CEFR under construction, 2003–2004. Credit IAEA
I just came across an interesting article from Nuclear Engineering International magazine from January indicating that China has broken ground and moving forward quickly on an experimental 65 MW fast-neutron nuclear reactor. The goal of the $350 million China Experimental Fast Reactor is to test and “accumulate experience on fast reactor design, construction and operation.” If China brings the CEFR online in 2010 – as is planned – it will be only the third power-generating fast reactor in the world. Another one is supposed to be up and operating this year in India, and planning is under way for one in Japan and Russia.
Fast reactor testing and construction on various scales has been around since the 1940s. The technology used in these reactors is considered superior because they use sodium as a coolant instead of water. The resulting “fast” neutrons have less tendency to be captured by uranium atoms and be converted to plutonium or higher actinides. The CEFR will use 260 tons of liquid sodium.
Obviously, interest in the fast reactors is fairly high given the pressure to use nuclear power as an alternative to high CO2 emitting fuels and as a stopgap until clean renewables achieve wider integration and market penetration.
The fuel used in the CEFR is UO2 (64.4% U-235). From a review of other literature quickly available, it’s unclear to me if CEFR would be considered to be a full “closed fuel cycle” type of facility, but its clear from this 1995 IAEA paper that it has always been the intention to have the facility be used for the transmutation of minor actinides to reduce the long-term radiological hazards.

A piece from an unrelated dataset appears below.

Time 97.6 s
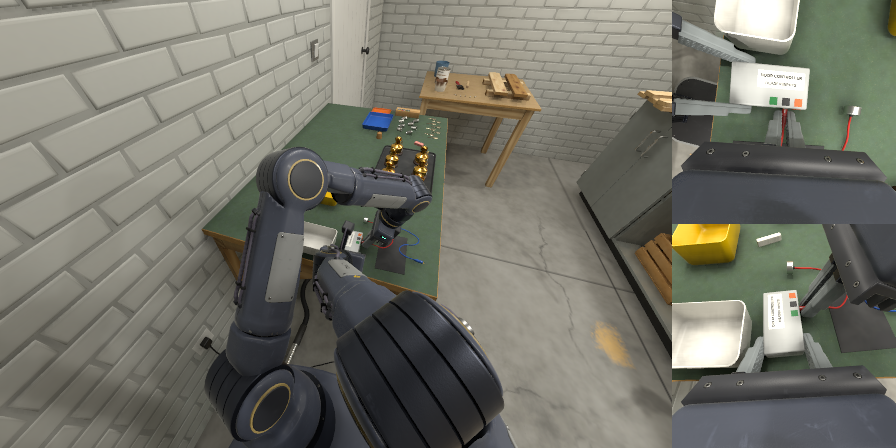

In the case of a power failure, the CEFR has been designed with two independent, passive decay heat-removal systems using the natural convection and circulation of primary and secondary sodium and natural air cooling.
Apparently China will be building another demonstration fast reactor around 2020. After that, the nation plans to build a commercial-type fast reactor. Scaling up the size is important piece of China’s energy plans as the nation hopes to have a 1000-1500 MW reactor completed in 2028 and deployed before 2035. The article also notes that China wants to replace coal-fired power plants with fast reactors “in large scale after 2050.”
This video, produced by the Science Channel with the assistance of Argonne National Lab, discusses some of the work being done to perfect closed-cycle “fast” nuclear reactors. Nearly all reactors used for energy production are based on a light-water reactor model that are inefficient (fuel rods must be replaced after only 5% of the uranium-235 has been used) and create wastes with very long half lives.
Instead of using water, fast reactors employ a coolant – typically liquid sodium – that doesn’t slow down neutrons. The resulting “fast” neutrons have less tendency to be captured by uranium atoms and be converted to plutonium or higher actinides.
ANL’s fast reactors treat spent reactor fuel not as waste but as a rich source of recycled energy. Because they permit the reprocessing of spent nuclear fuel, fast reactors can operate through what is known as the “closed fuel cycle,” which dramatically increases the efficiency of uranium use and minimizes the discharge of plutonium and minor actinides as waste. A closed fuel cycle could - at least theoretically - use 90 percent of the energy available in uranium.